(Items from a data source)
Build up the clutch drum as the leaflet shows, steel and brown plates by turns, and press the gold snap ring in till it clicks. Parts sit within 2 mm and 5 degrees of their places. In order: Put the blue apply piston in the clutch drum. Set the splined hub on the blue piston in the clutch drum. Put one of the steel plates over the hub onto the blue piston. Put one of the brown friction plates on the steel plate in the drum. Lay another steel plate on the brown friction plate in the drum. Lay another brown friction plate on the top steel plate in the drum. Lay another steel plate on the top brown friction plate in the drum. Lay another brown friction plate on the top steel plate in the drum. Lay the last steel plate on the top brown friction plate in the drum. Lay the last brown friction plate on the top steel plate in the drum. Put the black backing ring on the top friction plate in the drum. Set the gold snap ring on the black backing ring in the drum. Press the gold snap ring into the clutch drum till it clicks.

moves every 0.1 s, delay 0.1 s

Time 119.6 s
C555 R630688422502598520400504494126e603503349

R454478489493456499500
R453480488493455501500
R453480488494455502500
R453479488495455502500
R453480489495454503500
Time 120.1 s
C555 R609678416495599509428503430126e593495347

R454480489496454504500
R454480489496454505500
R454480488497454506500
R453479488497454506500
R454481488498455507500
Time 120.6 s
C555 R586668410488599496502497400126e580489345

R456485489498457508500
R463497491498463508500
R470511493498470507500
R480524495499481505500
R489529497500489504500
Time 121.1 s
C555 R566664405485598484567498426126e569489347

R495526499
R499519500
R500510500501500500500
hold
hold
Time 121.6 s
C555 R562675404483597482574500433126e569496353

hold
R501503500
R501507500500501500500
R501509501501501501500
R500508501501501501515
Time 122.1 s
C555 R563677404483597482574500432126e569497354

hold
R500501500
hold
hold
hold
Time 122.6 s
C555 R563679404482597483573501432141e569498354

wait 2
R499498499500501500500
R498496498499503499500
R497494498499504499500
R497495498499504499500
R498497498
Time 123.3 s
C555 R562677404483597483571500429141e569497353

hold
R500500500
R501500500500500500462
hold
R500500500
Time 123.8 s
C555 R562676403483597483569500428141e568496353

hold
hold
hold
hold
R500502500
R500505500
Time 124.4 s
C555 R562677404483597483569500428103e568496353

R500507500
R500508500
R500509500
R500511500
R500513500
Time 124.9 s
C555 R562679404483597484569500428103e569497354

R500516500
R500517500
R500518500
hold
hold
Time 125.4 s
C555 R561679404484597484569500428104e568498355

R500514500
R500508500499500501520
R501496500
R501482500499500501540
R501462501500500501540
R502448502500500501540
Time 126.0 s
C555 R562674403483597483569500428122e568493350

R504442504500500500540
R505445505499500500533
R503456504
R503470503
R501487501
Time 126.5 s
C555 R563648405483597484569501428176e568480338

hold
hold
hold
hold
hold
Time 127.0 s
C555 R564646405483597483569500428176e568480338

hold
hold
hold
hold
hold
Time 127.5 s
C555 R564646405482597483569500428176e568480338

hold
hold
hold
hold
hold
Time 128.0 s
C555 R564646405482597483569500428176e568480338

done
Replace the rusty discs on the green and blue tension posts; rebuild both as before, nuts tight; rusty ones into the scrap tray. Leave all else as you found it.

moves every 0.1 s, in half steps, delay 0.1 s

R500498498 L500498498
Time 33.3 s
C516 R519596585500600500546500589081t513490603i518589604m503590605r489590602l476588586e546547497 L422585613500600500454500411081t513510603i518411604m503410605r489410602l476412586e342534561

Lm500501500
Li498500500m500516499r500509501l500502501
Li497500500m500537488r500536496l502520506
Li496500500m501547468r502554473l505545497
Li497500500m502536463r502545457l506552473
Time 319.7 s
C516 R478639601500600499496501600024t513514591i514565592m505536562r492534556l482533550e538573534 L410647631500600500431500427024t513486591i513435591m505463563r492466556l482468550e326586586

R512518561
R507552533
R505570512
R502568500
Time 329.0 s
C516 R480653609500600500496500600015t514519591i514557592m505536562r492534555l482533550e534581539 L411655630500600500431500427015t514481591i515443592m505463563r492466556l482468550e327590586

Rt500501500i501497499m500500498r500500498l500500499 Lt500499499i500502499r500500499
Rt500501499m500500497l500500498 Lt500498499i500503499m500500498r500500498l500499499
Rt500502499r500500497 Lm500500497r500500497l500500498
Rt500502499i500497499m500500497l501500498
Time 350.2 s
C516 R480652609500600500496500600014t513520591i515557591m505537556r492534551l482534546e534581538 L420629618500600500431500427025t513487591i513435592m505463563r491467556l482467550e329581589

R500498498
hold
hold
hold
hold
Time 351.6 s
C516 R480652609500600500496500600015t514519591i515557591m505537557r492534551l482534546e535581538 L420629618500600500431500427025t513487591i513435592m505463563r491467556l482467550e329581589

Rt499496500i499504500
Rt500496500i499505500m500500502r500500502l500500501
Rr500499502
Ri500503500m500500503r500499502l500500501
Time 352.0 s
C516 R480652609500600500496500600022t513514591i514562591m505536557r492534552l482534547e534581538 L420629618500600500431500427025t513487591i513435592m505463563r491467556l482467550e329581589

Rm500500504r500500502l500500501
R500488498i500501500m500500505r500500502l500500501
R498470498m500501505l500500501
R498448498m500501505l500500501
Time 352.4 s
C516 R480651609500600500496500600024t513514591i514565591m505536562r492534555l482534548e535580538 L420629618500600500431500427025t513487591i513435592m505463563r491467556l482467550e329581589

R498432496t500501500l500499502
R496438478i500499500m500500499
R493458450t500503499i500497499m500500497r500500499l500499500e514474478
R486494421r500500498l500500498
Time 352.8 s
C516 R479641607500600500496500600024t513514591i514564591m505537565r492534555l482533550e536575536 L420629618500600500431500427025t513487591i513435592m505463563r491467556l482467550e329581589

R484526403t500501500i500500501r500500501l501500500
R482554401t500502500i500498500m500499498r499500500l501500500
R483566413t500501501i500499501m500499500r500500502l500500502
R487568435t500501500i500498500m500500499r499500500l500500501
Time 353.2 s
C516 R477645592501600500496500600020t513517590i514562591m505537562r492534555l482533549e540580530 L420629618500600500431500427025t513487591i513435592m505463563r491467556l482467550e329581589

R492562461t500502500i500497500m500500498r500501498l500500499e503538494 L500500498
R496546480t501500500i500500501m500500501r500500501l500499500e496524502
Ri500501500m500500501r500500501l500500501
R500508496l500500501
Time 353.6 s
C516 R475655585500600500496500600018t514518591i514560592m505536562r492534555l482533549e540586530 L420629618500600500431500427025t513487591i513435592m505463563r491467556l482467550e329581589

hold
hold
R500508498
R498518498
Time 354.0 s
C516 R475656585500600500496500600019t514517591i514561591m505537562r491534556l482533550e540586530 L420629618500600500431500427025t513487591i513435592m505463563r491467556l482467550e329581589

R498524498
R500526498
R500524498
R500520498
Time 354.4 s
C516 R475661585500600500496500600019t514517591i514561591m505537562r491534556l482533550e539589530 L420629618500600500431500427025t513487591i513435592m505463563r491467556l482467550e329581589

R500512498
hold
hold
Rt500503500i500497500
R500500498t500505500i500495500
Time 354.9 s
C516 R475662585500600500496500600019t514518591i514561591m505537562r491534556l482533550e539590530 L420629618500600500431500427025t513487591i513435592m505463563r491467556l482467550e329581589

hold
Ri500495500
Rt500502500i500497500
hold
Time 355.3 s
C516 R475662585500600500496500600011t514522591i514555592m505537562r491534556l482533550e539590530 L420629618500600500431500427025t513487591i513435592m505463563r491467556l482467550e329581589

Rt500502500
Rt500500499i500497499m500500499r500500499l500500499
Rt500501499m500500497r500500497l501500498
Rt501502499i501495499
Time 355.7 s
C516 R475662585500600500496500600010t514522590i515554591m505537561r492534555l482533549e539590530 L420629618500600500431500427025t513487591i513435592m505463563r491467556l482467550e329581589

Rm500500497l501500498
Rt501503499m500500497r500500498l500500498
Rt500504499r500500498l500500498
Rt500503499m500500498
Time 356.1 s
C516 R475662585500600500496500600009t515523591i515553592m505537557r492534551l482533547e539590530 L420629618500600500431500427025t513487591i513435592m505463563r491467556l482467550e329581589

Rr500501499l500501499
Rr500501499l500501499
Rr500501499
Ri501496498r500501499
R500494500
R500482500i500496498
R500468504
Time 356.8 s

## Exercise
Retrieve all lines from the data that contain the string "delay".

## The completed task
moves every 0.1 s, delay 0.1 s
moves every 0.1 s, in half steps, delay 0.1 s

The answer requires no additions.